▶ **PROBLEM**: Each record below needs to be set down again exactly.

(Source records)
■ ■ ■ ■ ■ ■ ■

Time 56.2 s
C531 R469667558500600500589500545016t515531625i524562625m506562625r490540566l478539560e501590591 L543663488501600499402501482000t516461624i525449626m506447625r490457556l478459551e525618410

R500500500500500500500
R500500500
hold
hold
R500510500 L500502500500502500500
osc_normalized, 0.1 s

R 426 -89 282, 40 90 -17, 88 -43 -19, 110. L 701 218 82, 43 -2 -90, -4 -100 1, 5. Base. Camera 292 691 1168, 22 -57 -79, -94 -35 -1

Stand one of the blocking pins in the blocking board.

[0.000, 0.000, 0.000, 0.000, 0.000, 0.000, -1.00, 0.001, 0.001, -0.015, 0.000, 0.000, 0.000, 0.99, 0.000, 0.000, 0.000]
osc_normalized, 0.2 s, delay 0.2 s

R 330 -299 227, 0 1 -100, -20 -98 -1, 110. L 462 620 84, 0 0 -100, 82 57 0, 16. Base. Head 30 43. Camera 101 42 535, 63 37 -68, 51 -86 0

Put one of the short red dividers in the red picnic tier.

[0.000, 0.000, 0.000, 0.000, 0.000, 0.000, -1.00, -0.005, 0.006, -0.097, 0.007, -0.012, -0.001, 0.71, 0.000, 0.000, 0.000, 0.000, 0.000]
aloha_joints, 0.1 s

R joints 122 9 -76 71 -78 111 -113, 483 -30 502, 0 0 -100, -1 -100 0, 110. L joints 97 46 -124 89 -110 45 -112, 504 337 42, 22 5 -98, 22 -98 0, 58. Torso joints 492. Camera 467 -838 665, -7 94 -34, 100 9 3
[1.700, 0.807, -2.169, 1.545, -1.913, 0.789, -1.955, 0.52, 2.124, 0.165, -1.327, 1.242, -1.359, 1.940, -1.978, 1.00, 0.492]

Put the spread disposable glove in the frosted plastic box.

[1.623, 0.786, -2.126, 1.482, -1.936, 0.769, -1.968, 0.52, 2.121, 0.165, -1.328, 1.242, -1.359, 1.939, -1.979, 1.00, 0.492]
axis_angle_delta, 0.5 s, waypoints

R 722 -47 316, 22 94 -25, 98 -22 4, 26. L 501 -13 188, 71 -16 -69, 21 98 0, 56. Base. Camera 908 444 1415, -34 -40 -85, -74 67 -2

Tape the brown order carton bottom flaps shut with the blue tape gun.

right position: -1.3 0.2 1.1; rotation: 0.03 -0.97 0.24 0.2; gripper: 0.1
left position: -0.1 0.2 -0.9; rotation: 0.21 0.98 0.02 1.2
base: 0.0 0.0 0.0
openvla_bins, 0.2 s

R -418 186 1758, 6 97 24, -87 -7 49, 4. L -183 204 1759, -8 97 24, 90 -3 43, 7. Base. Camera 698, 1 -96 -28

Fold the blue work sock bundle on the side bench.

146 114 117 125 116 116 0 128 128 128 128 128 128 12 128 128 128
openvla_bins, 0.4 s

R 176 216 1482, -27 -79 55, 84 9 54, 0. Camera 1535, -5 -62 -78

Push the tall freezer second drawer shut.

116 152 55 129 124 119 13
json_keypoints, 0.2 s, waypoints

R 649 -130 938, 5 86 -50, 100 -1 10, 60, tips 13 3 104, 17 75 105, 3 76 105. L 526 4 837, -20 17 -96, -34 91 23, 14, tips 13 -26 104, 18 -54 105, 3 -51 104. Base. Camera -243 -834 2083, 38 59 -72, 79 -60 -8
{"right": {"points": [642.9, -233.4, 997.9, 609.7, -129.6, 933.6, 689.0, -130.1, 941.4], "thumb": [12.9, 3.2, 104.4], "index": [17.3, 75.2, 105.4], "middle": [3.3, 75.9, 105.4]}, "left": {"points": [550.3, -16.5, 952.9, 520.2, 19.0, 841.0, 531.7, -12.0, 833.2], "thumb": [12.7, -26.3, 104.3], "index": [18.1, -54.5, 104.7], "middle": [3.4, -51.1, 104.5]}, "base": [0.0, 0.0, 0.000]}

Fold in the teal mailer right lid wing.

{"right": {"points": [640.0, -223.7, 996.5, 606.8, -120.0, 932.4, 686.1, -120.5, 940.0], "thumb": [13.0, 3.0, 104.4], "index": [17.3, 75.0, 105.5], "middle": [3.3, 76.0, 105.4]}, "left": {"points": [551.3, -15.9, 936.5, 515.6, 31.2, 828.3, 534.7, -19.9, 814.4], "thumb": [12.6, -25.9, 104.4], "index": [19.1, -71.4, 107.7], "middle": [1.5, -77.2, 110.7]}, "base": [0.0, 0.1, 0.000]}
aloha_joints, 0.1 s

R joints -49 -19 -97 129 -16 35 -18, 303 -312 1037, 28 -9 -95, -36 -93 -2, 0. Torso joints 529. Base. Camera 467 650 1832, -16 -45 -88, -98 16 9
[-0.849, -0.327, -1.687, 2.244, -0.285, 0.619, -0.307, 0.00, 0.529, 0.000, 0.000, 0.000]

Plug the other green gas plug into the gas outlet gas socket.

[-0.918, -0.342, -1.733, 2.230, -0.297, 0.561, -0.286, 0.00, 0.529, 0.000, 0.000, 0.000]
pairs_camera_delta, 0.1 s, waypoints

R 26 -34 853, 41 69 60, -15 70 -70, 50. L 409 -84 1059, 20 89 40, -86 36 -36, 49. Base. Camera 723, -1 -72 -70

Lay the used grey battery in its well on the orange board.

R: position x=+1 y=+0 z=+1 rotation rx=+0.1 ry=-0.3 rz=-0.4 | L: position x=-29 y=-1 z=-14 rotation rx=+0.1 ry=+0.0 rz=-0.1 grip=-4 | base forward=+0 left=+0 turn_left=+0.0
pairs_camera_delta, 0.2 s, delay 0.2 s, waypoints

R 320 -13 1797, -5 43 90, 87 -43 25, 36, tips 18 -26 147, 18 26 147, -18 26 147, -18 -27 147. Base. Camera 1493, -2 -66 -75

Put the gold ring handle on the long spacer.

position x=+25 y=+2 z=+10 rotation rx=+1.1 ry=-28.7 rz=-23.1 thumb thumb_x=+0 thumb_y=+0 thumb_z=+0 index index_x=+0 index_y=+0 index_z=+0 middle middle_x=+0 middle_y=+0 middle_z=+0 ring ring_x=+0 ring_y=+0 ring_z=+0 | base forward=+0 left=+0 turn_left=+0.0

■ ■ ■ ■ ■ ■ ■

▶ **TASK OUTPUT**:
Time 56.2 s
C531 R469667558500600500589500545016t515531625i524562625m506562625r490540566l478539560e501590591 L543663488501600499402501482000t516461624i525449626m506447625r490457556l478459551e525618410

R500500500500500500500
R500500500
hold
hold
R500510500 L500502500500502500500
osc_normalized, 0.1 s

R 426 -89 282, 40 90 -17, 88 -43 -19, 110. L 701 218 82, 43 -2 -90, -4 -100 1, 5. Base. Camera 292 691 1168, 22 -57 -79, -94 -35 -1

Stand one of the blocking pins in the blocking board.

[0.000, 0.000, 0.000, 0.000, 0.000, 0.000, -1.00, 0.001, 0.001, -0.015, 0.000, 0.000, 0.000, 0.99, 0.000, 0.000, 0.000]
osc_normalized, 0.2 s, delay 0.2 s

R 330 -299 227, 0 1 -100, -20 -98 -1, 110. L 462 620 84, 0 0 -100, 82 57 0, 16. Base. Head 30 43. Camera 101 42 535, 63 37 -68, 51 -86 0

Put one of the short red dividers in the red picnic tier.

[0.000, 0.000, 0.000, 0.000, 0.000, 0.000, -1.00, -0.005, 0.006, -0.097, 0.007, -0.012, -0.001, 0.71, 0.000, 0.000, 0.000, 0.000, 0.000]
aloha_joints, 0.1 s

R joints 122 9 -76 71 -78 111 -113, 483 -30 502, 0 0 -100, -1 -100 0, 110. L joints 97 46 -124 89 -110 45 -112, 504 337 42, 22 5 -98, 22 -98 0, 58. Torso joints 492. Camera 467 -838 665, -7 94 -34, 100 9 3
[1.700, 0.807, -2.169, 1.545, -1.913, 0.789, -1.955, 0.52, 2.124, 0.165, -1.327, 1.242, -1.359, 1.940, -1.978, 1.00, 0.492]

Put the spread disposable glove in the frosted plastic box.

[1.623, 0.786, -2.126, 1.482, -1.936, 0.769, -1.968, 0.52, 2.121, 0.165, -1.328, 1.242, -1.359, 1.939, -1.979, 1.00, 0.492]
axis_angle_delta, 0.5 s, waypoints

R 722 -47 316, 22 94 -25, 98 -22 4, 26. L 501 -13 188, 71 -16 -69, 21 98 0, 56. Base. Camera 908 444 1415, -34 -40 -85, -74 67 -2

Tape the brown order carton bottom flaps shut with the blue tape gun.

right position: -1.3 0.2 1.1; rotation: 0.03 -0.97 0.24 0.2; gripper: 0.1
left position: -0.1 0.2 -0.9; rotation: 0.21 0.98 0.02 1.2
base: 0.0 0.0 0.0
openvla_bins, 0.2 s

R -418 186 1758, 6 97 24, -87 -7 49, 4. L -183 204 1759, -8 97 24, 90 -3 43, 7. Base. Camera 698, 1 -96 -28

Fold the blue work sock bundle on the side bench.

146 114 117 125 116 116 0 128 128 128 128 128 128 12 128 128 128
openvla_bins, 0.4 s

R 176 216 1482, -27 -79 55, 84 9 54, 0. Camera 1535, -5 -62 -78

Push the tall freezer second drawer shut.

116 152 55 129 124 119 13
json_keypoints, 0.2 s, waypoints

R 649 -130 938, 5 86 -50, 100 -1 10, 60, tips 13 3 104, 17 75 105, 3 76 105. L 526 4 837, -20 17 -96, -34 91 23, 14, tips 13 -26 104, 18 -54 105, 3 -51 104. Base. Camera -243 -834 2083, 38 59 -72, 79 -60 -8
{"right": {"points": [642.9, -233.4, 997.9, 609.7, -129.6, 933.6, 689.0, -130.1, 941.4], "thumb": [12.9, 3.2, 104.4], "index": [17.3, 75.2, 105.4], "middle": [3.3, 75.9, 105.4]}, "left": {"points": [550.3, -16.5, 952.9, 520.2, 19.0, 841.0, 531.7, -12.0, 833.2], "thumb": [12.7, -26.3, 104.3], "index": [18.1, -54.5, 104.7], "middle": [3.4, -51.1, 104.5]}, "base": [0.0, 0.0, 0.000]}

Fold in the teal mailer right lid wing.

{"right": {"points": [640.0, -223.7, 996.5, 606.8, -120.0, 932.4, 686.1, -120.5, 940.0], "thumb": [13.0, 3.0, 104.4], "index": [17.3, 75.0, 105.5], "middle": [3.3, 76.0, 105.4]}, "left": {"points": [551.3, -15.9, 936.5, 515.6, 31.2, 828.3, 534.7, -19.9, 814.4], "thumb": [12.6, -25.9, 104.4], "index": [19.1, -71.4, 107.7], "middle": [1.5, -77.2, 110.7]}, "base": [0.0, 0.1, 0.000]}
aloha_joints, 0.1 s

R joints -49 -19 -97 129 -16 35 -18, 303 -312 1037, 28 -9 -95, -36 -93 -2, 0. Torso joints 529. Base. Camera 467 650 1832, -16 -45 -88, -98 16 9
[-0.849, -0.327, -1.687, 2.244, -0.285, 0.619, -0.307, 0.00, 0.529, 0.000, 0.000, 0.000]

Plug the other green gas plug into the gas outlet gas socket.

[-0.918, -0.342, -1.733, 2.230, -0.297, 0.561, -0.286, 0.00, 0.529, 0.000, 0.000, 0.000]
pairs_camera_delta, 0.1 s, waypoints

R 26 -34 853, 41 69 60, -15 70 -70, 50. L 409 -84 1059, 20 89 40, -86 36 -36, 49. Base. Camera 723, -1 -72 -70

Lay the used grey battery in its well on the orange board.

R: position x=+1 y=+0 z=+1 rotation rx=+0.1 ry=-0.3 rz=-0.4 | L: position x=-29 y=-1 z=-14 rotation rx=+0.1 ry=+0.0 rz=-0.1 grip=-4 | base forward=+0 left=+0 turn_left=+0.0
pairs_camera_delta, 0.2 s, delay 0.2 s, waypoints

R 320 -13 1797, -5 43 90, 87 -43 25, 36, tips 18 -26 147, 18 26 147, -18 26 147, -18 -27 147. Base. Camera 1493, -2 -66 -75

Put the gold ring handle on the long spacer.

position x=+25 y=+2 z=+10 rotation rx=+1.1 ry=-28.7 rz=-23.1 thumb thumb_x=+0 thumb_y=+0 thumb_z=+0 index index_x=+0 index_y=+0 index_z=+0 middle middle_x=+0 middle_y=+0 middle_z=+0 ring ring_x=+0 ring_y=+0 ring_z=+0 | base forward=+0 left=+0 turn_left=+0.0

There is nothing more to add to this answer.